A new preprint warns of nearly doubling the number of fake scientific papers in neuroscience and medicine since 2010. Do note this is before the release of e.g. ChatCPT.

How did the researchers check this?

In Study 1, n=215 neurology articles were manually inspected by an experienced editor; 20.5% (n=44) were deemed suspicious. A questionnaire was sent to all authors and, for control, to 48 authors of non-suspicious papers. It contained questions that authors of fake papers might be reluctant to answer (e.g., “Are you willing to provide original data?” [only 1 author of 44 suspicious articles did] and “Did you engage a professional agency to help write your paper? [none did]; see Tab. 3). Despite repeated reminders with a warning that failure to reply – or replying inadequately – could trigger retraction, the response rate among suspected authors was only 45.4% (20/44) compared with 95.8% (46/48) for the control group. This survey provided the first indicators of red-flagged fake publications (RFP).

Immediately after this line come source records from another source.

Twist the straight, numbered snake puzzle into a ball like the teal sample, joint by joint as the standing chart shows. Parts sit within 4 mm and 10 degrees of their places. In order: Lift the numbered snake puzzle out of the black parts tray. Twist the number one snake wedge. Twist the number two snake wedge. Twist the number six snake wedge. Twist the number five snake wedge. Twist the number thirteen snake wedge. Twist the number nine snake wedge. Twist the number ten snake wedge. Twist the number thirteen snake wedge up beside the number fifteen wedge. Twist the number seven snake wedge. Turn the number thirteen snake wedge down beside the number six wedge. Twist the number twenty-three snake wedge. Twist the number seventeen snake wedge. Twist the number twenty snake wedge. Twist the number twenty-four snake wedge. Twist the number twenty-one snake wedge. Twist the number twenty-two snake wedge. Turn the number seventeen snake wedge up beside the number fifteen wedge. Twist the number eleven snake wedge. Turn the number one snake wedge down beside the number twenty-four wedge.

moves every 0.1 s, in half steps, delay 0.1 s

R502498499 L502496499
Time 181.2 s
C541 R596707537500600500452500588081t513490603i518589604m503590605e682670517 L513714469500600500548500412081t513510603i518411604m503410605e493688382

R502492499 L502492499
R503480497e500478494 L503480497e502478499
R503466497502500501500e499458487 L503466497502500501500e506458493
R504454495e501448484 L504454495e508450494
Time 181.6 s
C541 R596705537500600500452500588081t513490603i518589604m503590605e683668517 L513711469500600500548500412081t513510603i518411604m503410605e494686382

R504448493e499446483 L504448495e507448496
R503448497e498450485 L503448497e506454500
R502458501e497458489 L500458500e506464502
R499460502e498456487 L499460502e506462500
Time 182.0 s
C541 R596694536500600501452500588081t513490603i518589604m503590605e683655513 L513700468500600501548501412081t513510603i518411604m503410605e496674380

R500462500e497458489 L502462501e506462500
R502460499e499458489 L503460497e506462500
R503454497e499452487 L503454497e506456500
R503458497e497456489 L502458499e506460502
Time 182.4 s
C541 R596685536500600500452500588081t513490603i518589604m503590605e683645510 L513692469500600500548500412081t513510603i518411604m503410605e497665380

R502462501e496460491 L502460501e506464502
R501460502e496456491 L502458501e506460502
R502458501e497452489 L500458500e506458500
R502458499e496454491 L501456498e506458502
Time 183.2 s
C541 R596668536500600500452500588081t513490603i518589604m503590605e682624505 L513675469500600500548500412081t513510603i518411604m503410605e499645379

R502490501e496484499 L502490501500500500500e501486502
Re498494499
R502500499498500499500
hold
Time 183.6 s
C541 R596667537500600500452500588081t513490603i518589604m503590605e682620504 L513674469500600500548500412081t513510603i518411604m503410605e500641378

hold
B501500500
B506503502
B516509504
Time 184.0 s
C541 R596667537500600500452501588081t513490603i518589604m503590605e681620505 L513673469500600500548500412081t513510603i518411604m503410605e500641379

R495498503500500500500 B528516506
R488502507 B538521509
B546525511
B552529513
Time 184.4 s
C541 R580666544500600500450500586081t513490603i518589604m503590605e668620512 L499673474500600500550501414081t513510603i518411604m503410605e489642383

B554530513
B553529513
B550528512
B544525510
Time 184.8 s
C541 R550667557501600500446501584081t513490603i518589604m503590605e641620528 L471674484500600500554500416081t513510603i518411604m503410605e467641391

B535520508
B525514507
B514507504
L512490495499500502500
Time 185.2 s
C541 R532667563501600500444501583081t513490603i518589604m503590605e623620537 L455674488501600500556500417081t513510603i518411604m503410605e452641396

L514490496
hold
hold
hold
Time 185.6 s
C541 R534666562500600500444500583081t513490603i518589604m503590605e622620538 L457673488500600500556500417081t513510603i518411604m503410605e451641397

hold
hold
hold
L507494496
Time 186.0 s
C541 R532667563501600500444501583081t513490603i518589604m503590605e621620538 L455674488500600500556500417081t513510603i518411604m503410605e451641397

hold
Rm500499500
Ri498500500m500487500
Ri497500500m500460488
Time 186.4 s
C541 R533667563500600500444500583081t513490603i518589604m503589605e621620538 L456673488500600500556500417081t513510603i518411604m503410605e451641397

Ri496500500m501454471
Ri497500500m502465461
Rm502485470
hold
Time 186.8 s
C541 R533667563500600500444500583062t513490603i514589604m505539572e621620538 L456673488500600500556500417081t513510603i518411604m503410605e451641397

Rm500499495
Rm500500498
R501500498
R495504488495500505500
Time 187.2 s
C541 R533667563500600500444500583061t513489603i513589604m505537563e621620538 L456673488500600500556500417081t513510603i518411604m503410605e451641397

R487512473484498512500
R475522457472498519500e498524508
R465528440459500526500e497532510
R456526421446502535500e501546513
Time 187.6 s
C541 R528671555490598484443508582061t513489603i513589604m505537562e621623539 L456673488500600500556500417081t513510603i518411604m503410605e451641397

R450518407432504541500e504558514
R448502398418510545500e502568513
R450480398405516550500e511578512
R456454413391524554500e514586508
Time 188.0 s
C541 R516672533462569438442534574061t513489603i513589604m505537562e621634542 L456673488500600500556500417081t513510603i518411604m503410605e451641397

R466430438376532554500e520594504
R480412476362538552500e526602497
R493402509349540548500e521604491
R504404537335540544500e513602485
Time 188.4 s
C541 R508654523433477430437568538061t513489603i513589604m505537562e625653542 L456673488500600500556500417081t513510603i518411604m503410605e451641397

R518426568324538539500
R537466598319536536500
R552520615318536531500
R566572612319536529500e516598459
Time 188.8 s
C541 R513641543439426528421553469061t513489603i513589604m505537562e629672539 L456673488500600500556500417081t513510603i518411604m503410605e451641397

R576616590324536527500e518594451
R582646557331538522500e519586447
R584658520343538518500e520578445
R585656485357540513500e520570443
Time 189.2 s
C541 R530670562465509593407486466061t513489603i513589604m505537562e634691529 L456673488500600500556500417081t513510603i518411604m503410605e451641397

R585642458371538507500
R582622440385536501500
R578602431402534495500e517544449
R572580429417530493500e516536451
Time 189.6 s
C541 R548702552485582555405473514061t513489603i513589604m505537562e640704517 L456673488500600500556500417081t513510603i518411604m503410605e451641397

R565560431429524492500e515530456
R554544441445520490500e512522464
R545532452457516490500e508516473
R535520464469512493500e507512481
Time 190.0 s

The statistics in the title come from the second study, RFP’s being red-flagged fake publications:

Study 2 analyzed the frequency of these indicators in five randomly chosen neuroscience journals, expanded in Study 3 to a larger sample of articles from those five neuroscience journals and an additional five medical journals bi-annually (2010-2020). The results show a rapid growth of RFPs over time in neuroscience (13.4% to 33.7%) and a somewhat smaller and more recent increase in medicine (19.4% to 24%) (Fig. 2). A cause of the greater rise of neuroscience RFPs may be that fake experiments (biochemistry, in vitro and in vivo animal studies) in basic science are easier to generate because they do not require clinical trial ethics approval by regulatory authorities.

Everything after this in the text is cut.